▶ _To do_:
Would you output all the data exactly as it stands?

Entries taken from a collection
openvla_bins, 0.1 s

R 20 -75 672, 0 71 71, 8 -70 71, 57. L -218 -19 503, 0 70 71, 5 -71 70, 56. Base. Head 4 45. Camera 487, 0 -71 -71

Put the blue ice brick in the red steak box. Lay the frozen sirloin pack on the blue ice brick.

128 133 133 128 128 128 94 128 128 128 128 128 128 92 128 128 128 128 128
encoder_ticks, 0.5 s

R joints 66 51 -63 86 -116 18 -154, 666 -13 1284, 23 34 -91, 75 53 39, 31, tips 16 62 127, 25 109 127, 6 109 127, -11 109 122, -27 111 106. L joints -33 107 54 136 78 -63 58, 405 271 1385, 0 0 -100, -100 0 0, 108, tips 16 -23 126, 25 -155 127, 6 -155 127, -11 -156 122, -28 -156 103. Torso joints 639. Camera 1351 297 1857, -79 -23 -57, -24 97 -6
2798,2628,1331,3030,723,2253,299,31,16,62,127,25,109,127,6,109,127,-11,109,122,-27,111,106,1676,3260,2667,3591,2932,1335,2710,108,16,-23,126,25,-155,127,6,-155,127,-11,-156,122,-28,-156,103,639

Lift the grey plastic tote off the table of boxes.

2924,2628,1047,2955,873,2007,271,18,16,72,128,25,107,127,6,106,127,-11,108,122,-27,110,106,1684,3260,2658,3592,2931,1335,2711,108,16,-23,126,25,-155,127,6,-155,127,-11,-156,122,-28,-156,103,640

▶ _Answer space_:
openvla_bins, 0.1 s

R 20 -75 672, 0 71 71, 8 -70 71, 57. L -218 -19 503, 0 70 71, 5 -71 70, 56. Base. Head 4 45. Camera 487, 0 -71 -71

Put the blue ice brick in the red steak box. Lay the frozen sirloin pack on the blue ice brick.

128 133 133 128 128 128 94 128 128 128 128 128 128 92 128 128 128 128 128
encoder_ticks, 0.5 s

R joints 66 51 -63 86 -116 18 -154, 666 -13 1284, 23 34 -91, 75 53 39, 31, tips 16 62 127, 25 109 127, 6 109 127, -11 109 122, -27 111 106. L joints -33 107 54 136 78 -63 58, 405 271 1385, 0 0 -100, -100 0 0, 108, tips 16 -23 126, 25 -155 127, 6 -155 127, -11 -156 122, -28 -156 103. Torso joints 639. Camera 1351 297 1857, -79 -23 -57, -24 97 -6
2798,2628,1331,3030,723,2253,299,31,16,62,127,25,109,127,6,109,127,-11,109,122,-27,111,106,1676,3260,2667,3591,2932,1335,2710,108,16,-23,126,25,-155,127,6,-155,127,-11,-156,122,-28,-156,103,639

Lift the grey plastic tote off the table of boxes.

2924,2628,1047,2955,873,2007,271,18,16,72,128,25,107,127,6,106,127,-11,108,122,-27,110,106,1684,3260,2658,3592,2931,1335,2711,108,16,-23,126,25,-155,127,6,-155,127,-11,-156,122,-28,-156,103,640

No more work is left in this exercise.